Databases and search methods to identify RCTs have been particularly well researched. 17 20 24 26 27 For this reason, it is possible to give more precise recommendations for RRs based on RCTs than for other types of review. Table 2 provides an overview of the most important considerations; additional information can be found in online supplemental appendix C .

Information sources for identification of randomised controlled trials (RCTs)

Search strategies

We define ‘search strategy’ as a Boolean search query in a specific database (eg, MEDLINE) using a specific interface (eg, Ovid). When several databases are searched, this query is usually developed in a primary database and interface (eg, Ovid MEDLINE) and translated to other databases.

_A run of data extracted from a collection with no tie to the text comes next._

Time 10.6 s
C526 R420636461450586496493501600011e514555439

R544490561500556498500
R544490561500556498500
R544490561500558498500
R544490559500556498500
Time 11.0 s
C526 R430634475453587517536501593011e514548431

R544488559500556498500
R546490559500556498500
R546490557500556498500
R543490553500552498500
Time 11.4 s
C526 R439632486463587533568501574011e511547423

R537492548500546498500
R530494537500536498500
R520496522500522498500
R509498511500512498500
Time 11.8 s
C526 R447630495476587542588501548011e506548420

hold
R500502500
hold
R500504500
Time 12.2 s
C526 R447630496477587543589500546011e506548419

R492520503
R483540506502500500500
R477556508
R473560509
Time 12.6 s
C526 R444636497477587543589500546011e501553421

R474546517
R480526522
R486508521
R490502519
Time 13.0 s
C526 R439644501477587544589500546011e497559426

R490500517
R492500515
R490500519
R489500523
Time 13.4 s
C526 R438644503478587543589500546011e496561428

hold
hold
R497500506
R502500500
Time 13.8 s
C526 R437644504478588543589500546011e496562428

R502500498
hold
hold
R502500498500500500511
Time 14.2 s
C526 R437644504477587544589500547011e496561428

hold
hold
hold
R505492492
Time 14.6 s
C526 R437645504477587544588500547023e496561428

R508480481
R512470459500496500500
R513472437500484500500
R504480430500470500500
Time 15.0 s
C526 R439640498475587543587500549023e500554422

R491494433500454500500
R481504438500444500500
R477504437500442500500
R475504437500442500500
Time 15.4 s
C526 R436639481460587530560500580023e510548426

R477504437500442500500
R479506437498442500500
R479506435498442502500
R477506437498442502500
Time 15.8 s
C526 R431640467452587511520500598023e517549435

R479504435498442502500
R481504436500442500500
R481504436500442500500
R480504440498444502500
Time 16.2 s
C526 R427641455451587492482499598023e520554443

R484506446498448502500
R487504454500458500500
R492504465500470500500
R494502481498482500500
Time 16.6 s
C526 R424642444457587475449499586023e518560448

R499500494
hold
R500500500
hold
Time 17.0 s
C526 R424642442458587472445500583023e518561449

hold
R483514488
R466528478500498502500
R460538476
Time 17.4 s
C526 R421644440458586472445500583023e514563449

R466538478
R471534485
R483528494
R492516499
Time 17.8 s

Developing search strategies

Optimising search strategy precision while aiming for high sensitivity is critical in reducing the number of records retrieved. Preliminary searches provide crucial information to aid efficient search strategy development. Reviewing the abstracts and subject headings used in known relevant records will assist in identifying appropriate search terms. Text analysis tools can also be used to support this process, 28 29 for example, to develop ‘objectively derived’ search strategies. 30

Reusing or adapting complete search strategies (eg, from SRs identified by the preliminary searches) or selecting elements of search strategies for reuse can accelerate search strategy development. Additionally, validated search filters (eg, for study design) can be used to reduce the size of the search result without compromising the sensitivity of a search strategy. 31 However, quality assurance measures are necessary whether the search strategy is purpose-built, reused or adapted (see the ‘Quality assurance’ section.)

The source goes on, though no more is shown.